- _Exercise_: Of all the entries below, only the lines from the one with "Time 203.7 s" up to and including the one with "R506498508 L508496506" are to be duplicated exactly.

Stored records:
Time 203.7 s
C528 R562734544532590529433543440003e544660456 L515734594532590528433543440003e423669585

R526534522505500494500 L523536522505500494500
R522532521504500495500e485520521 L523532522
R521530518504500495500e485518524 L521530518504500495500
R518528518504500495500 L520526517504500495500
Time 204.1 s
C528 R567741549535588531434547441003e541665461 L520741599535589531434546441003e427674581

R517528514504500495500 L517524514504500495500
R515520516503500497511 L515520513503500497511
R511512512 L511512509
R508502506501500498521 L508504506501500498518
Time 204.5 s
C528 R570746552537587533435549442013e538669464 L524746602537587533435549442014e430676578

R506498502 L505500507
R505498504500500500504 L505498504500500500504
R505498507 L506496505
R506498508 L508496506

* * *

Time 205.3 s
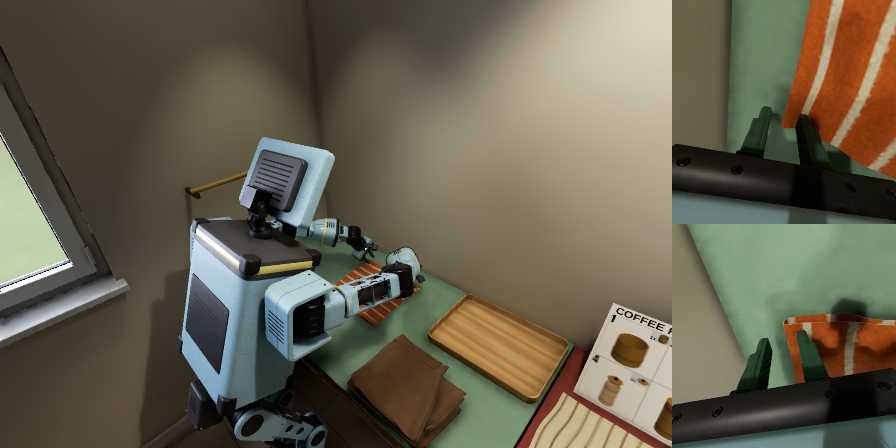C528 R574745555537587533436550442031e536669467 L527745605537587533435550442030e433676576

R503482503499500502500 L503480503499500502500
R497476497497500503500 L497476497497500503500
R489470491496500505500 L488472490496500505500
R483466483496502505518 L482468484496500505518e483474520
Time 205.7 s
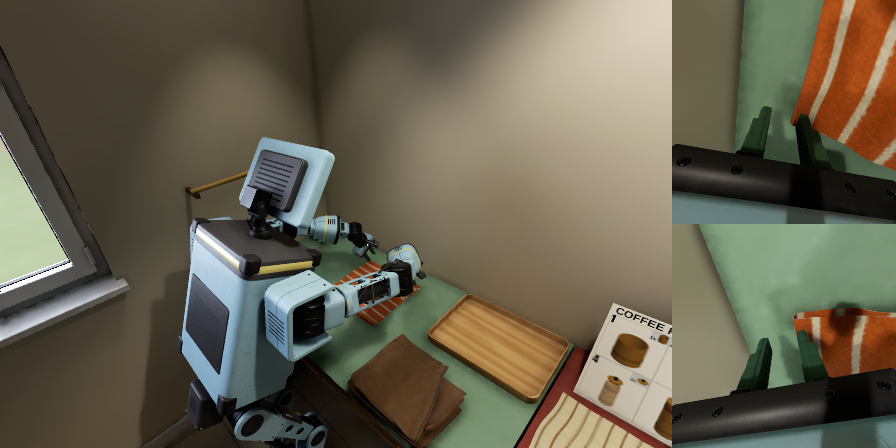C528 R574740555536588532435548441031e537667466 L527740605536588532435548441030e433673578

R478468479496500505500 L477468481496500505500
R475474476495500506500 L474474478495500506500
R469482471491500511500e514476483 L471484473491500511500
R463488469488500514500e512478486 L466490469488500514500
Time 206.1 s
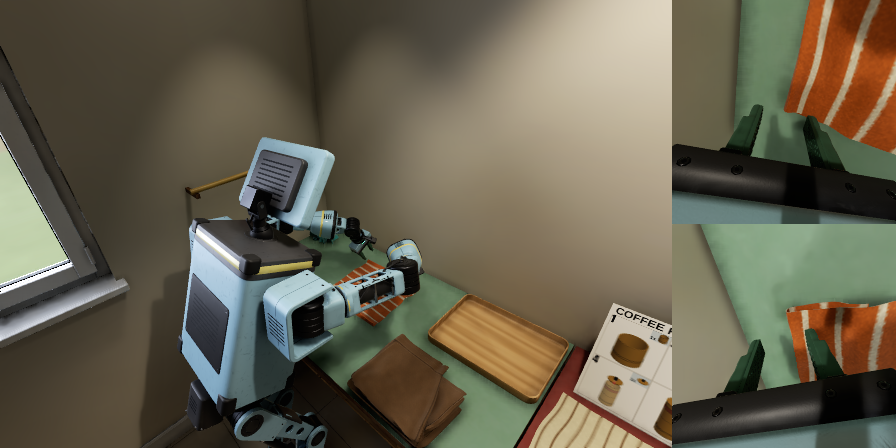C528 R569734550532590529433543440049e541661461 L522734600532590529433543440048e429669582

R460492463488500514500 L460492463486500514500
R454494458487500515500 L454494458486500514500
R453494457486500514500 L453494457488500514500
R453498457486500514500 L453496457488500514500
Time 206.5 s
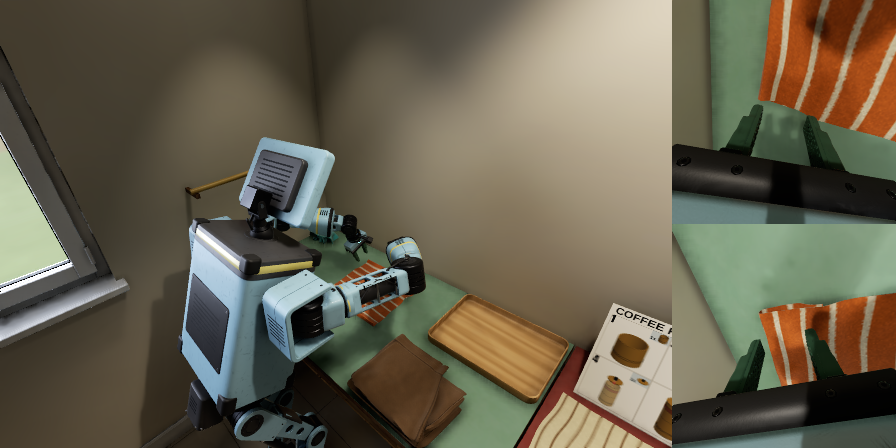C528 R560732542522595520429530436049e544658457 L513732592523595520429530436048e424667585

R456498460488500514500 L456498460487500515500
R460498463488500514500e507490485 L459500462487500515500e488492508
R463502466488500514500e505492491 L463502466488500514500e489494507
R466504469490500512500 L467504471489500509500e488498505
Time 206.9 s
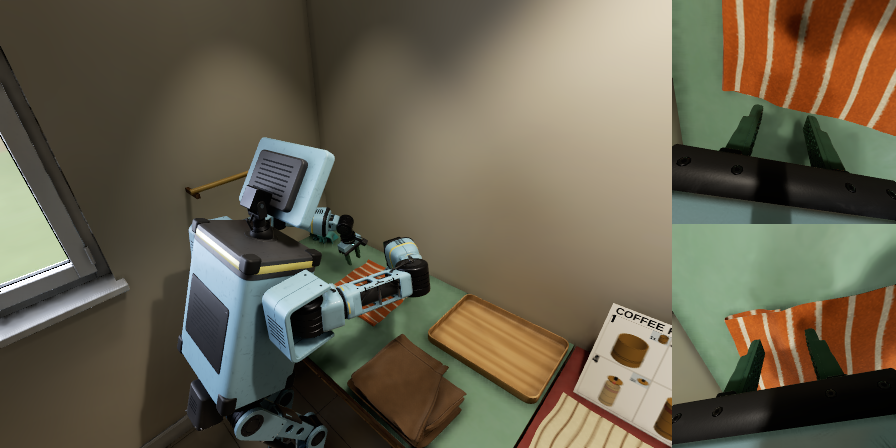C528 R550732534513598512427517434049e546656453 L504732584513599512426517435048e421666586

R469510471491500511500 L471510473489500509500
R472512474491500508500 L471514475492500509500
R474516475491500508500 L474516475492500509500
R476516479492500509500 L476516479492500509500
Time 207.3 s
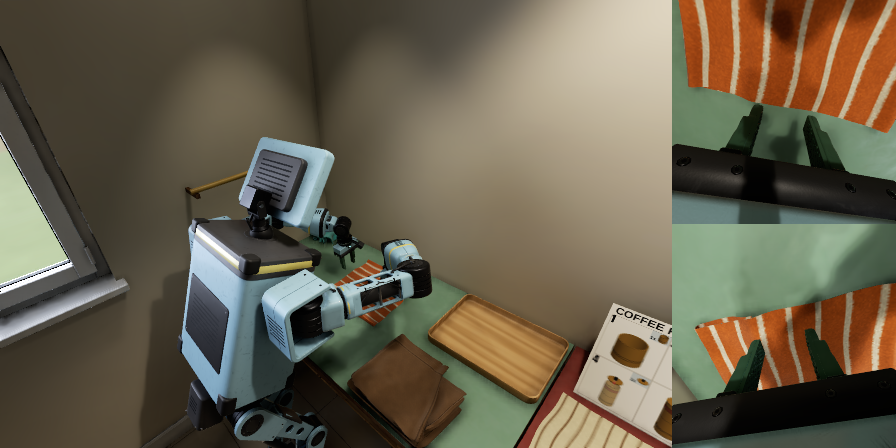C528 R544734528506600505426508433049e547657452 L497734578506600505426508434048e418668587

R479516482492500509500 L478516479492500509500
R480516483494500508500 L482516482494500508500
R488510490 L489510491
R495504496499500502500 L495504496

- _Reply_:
Time 203.7 s
C528 R562734544532590529433543440003e544660456 L515734594532590528433543440003e423669585

R526534522505500494500 L523536522505500494500
R522532521504500495500e485520521 L523532522
R521530518504500495500e485518524 L521530518504500495500
R518528518504500495500 L520526517504500495500
Time 204.1 s
C528 R567741549535588531434547441003e541665461 L520741599535589531434546441003e427674581

R517528514504500495500 L517524514504500495500
R515520516503500497511 L515520513503500497511
R511512512 L511512509
R508502506501500498521 L508504506501500498518
Time 204.5 s
C528 R570746552537587533435549442013e538669464 L524746602537587533435549442014e430676578

R506498502 L505500507
R505498504500500500504 L505498504500500500504
R505498507 L506496505
R506498508 L508496506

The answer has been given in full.